Mike Fergus, a spokesman for the Northwest Mountain Region for the Federal Aviation Administration, said that the association has no authority to tell someone when they can and cannot fly.
Nims did not file a flight plane before he flew out of Apex Airpark, according to sheriff reports, but Fergus said it is not a requirement.
“It’s not mandatory, but it’s for safety reasons,” Fergus said. Bernert said pilots typically file flight plans for long trips where the destination may be in a different state, indicating Nims did not plan on traveling very far.
Apex Airpark is considered a rural essential airport by the state Department of Transportation.
“Every airport is important to the system at large” because of its use in natural disasters and other emergencies, said Carter Timmerman, aviation planner with the aviation division of the state Department of Transportation.
Because the airport is at a “high point,” planes can fly in supplies if highways are blocked, said Bernert. The state Department of Fish and Wildlife operates out of the airpark to conduct fish counts. Other agencies also use the airpark, including the Washington State Patrol.
Bernert estimated the airpark has about 65 planes, all two and four-seaters with the exception of a few that can seat six.

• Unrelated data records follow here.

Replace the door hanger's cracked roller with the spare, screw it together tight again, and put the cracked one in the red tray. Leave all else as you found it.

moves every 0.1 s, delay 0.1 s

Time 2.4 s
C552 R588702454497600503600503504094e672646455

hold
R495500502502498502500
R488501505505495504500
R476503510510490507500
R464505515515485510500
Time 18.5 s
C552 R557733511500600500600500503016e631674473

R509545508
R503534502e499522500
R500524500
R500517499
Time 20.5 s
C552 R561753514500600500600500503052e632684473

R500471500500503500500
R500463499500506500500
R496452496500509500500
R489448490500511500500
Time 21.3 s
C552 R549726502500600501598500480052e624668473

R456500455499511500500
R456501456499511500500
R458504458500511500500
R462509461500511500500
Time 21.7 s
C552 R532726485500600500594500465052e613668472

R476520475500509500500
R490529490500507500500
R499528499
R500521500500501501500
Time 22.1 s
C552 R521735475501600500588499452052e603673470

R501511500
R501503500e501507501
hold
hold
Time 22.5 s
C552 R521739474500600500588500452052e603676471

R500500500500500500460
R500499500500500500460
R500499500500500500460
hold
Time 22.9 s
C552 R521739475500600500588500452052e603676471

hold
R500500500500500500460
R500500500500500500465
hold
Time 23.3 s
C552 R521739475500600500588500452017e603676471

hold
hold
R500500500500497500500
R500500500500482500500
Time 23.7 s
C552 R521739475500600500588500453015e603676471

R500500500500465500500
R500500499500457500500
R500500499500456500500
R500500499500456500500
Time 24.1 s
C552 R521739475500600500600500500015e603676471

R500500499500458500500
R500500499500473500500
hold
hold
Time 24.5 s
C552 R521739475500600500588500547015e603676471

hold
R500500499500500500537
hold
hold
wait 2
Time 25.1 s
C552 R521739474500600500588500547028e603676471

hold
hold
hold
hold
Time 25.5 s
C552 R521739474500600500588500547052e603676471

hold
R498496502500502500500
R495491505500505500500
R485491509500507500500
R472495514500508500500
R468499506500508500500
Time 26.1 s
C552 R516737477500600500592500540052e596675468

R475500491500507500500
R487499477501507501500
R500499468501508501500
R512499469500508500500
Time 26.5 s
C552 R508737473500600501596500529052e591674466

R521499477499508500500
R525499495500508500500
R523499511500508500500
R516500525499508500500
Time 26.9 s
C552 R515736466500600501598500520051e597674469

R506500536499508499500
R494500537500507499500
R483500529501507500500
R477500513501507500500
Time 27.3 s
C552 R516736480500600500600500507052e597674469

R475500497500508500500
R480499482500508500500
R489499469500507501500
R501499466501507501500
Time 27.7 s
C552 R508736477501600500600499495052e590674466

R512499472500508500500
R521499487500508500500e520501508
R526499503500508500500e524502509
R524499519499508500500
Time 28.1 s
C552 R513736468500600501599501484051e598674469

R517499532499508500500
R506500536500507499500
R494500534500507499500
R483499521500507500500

About 15 to 20 planes takeoff and land each day, with numbers higher in the summer, he added.
The 68-year-old is grateful for his easy access to the airstrip, but is worried with closures of small airports across the state. Blaine Municipal Airport in Whatcom County and JZ Airport in Almira in Lincoln County both closed in 2008, with an airport in Spanaway scheduled to close, according to the state Department of Transportation.
“As the population continues to grow, then the pressure comes up to stop the noise and the airports go away,” Bernert said.
Though Bernert has concerns, he still enjoys the freedom flying gives him to go anywhere he wants. He has traveled all over the country by plane including to Tennessee, California and Louisiana.
For Stasny, it’s always been his goal.
“People live on golf courses and lake-fronts,” he said. “Living on an airport was my dream.”